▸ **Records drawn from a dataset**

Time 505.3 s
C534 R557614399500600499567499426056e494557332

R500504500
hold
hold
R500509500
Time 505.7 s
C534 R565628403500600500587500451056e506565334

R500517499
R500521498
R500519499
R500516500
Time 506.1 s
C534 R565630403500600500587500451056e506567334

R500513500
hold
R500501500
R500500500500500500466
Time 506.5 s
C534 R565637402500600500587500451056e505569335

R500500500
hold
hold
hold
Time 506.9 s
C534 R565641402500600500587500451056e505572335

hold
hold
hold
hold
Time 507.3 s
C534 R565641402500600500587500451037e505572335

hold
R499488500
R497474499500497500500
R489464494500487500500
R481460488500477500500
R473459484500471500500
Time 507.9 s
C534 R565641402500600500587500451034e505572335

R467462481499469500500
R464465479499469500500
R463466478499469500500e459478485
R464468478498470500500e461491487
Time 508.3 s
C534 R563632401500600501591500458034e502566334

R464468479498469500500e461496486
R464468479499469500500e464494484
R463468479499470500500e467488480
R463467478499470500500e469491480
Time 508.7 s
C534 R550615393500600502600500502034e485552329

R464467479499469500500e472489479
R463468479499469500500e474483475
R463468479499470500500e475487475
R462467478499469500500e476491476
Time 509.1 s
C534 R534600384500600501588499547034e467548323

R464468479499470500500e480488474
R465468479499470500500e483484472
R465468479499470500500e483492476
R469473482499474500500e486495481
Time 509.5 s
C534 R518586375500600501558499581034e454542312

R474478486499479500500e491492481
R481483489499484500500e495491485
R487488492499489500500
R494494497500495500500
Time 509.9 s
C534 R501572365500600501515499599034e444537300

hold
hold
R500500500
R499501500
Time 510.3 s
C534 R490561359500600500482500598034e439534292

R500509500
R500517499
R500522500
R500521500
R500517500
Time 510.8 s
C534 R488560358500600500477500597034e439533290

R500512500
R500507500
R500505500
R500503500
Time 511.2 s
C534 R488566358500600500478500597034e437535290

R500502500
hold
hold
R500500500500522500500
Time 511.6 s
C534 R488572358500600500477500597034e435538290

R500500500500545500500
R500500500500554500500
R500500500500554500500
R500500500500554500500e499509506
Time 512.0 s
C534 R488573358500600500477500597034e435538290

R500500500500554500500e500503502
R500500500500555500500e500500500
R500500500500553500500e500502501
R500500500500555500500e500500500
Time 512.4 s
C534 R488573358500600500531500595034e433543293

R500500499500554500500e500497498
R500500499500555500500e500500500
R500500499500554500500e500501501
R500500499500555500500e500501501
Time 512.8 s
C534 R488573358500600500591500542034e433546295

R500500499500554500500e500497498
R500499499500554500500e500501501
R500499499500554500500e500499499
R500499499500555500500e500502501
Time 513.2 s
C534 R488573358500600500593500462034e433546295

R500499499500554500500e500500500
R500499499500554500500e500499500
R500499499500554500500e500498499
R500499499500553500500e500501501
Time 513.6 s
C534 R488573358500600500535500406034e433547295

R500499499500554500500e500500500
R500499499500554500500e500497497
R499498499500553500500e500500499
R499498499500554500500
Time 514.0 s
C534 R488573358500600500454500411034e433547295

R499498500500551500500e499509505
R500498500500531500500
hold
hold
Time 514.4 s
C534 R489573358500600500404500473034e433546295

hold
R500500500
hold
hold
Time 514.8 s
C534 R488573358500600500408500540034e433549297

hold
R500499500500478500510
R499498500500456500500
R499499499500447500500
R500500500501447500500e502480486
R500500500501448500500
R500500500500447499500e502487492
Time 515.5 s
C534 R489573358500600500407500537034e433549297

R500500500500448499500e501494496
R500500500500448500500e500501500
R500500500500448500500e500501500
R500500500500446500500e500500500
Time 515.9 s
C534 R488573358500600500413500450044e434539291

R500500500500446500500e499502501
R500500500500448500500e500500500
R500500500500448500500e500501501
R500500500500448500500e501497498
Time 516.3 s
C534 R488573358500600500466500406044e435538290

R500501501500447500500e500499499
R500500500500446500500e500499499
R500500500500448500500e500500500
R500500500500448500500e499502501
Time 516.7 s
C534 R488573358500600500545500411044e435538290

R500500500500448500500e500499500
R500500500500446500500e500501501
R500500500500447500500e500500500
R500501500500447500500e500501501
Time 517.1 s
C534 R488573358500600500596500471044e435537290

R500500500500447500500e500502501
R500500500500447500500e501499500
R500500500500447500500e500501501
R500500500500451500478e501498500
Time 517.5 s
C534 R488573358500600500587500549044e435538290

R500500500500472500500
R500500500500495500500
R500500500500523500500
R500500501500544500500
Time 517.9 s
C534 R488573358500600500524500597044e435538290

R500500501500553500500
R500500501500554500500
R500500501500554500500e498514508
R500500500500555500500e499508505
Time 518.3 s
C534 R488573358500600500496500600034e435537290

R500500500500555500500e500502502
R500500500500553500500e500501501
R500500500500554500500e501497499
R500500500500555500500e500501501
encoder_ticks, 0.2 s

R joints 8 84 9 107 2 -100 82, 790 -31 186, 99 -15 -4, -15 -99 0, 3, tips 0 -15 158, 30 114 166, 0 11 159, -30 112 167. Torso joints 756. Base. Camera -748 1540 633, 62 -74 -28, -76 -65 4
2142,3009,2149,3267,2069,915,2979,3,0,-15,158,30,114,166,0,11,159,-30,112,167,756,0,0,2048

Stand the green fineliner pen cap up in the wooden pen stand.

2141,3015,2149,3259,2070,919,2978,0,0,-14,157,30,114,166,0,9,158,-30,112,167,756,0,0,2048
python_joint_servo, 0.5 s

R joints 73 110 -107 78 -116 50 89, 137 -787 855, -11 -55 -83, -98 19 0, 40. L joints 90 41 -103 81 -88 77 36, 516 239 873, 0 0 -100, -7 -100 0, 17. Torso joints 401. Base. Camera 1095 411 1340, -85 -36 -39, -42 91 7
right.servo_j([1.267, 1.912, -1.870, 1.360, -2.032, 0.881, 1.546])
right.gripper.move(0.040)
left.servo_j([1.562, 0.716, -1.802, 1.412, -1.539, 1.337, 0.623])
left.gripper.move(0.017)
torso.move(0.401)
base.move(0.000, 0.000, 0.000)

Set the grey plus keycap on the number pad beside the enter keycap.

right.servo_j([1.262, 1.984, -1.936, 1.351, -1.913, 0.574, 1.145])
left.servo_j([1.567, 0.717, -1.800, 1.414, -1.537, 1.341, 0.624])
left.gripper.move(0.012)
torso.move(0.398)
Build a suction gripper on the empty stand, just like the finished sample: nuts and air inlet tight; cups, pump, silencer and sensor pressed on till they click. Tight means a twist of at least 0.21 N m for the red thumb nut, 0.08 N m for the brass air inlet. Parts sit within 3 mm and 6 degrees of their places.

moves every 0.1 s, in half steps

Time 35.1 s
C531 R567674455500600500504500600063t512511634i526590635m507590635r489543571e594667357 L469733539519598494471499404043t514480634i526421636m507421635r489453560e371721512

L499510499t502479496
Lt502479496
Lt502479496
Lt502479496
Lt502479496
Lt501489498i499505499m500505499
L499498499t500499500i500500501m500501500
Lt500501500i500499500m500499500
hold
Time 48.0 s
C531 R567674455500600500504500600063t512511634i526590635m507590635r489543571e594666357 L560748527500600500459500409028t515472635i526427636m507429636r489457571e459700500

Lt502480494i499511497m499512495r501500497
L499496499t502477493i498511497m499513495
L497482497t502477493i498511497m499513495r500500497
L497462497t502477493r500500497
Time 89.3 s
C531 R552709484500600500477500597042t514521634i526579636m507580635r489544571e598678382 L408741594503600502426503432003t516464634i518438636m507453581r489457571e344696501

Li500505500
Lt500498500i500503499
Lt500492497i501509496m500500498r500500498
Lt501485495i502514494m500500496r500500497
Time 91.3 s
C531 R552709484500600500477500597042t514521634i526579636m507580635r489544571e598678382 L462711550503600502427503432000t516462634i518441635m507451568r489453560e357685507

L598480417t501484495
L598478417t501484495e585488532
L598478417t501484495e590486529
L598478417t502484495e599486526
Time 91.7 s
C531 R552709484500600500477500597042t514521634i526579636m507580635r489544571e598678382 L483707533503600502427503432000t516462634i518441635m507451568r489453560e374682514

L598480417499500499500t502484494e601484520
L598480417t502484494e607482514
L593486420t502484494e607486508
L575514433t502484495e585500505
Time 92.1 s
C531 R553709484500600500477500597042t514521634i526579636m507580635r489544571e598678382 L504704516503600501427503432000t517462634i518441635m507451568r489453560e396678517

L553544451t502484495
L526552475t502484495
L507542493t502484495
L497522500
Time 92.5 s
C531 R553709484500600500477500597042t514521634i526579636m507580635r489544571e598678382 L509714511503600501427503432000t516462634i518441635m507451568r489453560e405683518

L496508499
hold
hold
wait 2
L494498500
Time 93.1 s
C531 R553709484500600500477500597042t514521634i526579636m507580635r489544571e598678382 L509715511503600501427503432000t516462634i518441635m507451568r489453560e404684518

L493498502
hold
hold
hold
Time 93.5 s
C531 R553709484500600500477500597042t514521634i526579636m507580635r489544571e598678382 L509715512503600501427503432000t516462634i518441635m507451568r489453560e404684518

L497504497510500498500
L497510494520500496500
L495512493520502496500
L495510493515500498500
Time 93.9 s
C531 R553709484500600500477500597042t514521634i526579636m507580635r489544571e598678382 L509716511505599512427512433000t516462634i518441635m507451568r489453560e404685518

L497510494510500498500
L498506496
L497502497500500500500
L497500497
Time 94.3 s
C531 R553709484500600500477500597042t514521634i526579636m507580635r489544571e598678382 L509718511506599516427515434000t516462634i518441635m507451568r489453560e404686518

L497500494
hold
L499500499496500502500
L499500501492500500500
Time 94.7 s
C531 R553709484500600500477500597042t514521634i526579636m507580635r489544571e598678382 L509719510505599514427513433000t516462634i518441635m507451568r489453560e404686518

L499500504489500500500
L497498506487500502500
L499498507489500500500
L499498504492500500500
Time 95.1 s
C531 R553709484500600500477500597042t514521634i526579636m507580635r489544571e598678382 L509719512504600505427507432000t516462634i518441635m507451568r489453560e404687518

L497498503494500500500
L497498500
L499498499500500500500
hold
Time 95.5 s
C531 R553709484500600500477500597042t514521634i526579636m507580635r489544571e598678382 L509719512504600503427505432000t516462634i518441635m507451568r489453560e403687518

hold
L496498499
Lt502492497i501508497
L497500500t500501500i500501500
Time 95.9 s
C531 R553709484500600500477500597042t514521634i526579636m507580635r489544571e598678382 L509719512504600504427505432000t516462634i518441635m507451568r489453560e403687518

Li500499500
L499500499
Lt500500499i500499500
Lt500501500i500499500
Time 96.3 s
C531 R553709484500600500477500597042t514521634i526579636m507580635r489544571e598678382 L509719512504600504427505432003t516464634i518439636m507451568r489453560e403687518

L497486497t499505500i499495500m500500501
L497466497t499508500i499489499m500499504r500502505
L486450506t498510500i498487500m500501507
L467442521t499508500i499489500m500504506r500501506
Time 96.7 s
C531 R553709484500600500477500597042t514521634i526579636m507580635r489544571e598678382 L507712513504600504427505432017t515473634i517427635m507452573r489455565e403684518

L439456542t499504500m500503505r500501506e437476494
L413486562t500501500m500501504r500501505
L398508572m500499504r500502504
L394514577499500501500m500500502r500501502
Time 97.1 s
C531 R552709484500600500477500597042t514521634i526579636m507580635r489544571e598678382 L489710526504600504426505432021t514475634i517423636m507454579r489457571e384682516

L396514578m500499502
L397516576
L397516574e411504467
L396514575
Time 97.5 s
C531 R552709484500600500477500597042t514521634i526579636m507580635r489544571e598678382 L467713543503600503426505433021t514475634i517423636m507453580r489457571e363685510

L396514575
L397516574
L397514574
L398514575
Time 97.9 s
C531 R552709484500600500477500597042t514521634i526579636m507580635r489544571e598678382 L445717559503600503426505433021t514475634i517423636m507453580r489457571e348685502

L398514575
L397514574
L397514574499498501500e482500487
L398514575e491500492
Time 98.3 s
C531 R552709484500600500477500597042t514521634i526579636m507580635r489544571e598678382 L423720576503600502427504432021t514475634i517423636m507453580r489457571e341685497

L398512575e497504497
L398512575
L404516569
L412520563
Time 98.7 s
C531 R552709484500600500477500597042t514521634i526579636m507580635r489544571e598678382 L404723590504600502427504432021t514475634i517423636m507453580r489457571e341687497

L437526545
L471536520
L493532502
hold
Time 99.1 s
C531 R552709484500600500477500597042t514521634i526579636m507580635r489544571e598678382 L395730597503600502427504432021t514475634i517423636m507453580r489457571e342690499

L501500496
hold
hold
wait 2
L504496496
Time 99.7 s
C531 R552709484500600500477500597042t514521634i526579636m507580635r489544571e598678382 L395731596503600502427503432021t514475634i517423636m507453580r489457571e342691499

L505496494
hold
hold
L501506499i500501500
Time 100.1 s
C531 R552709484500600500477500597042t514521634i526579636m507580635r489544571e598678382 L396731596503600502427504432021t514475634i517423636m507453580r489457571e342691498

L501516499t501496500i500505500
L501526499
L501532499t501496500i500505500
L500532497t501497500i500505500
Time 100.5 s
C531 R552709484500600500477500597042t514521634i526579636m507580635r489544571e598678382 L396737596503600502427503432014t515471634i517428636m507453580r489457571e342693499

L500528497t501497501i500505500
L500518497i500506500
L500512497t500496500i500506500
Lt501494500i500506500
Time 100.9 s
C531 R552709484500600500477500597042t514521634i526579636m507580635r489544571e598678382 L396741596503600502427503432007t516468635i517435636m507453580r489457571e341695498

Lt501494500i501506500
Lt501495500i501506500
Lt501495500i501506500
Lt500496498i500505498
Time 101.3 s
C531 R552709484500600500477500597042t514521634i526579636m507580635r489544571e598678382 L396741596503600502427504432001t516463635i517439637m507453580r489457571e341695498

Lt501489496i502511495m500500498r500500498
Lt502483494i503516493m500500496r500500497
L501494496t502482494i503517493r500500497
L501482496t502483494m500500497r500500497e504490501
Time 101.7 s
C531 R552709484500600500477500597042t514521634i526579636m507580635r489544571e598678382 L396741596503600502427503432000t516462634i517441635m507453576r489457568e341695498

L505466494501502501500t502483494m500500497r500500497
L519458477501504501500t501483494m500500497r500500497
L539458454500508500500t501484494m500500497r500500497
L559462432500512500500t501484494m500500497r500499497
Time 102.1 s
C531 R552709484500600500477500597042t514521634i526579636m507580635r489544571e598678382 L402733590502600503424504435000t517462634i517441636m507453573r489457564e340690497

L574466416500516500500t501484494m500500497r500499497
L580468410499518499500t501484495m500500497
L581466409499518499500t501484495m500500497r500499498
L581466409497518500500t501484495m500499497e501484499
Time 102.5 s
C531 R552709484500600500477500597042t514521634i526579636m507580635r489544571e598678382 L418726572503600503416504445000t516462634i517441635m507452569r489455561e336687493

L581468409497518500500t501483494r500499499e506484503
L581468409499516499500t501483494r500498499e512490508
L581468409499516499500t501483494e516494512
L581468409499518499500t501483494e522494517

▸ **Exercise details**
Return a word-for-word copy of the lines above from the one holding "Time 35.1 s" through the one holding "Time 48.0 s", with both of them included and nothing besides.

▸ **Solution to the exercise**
Time 35.1 s
C531 R567674455500600500504500600063t512511634i526590635m507590635r489543571e594667357 L469733539519598494471499404043t514480634i526421636m507421635r489453560e371721512

L499510499t502479496
Lt502479496
Lt502479496
Lt502479496
Lt502479496
Lt501489498i499505499m500505499
L499498499t500499500i500500501m500501500
Lt500501500i500499500m500499500
hold
Time 48.0 s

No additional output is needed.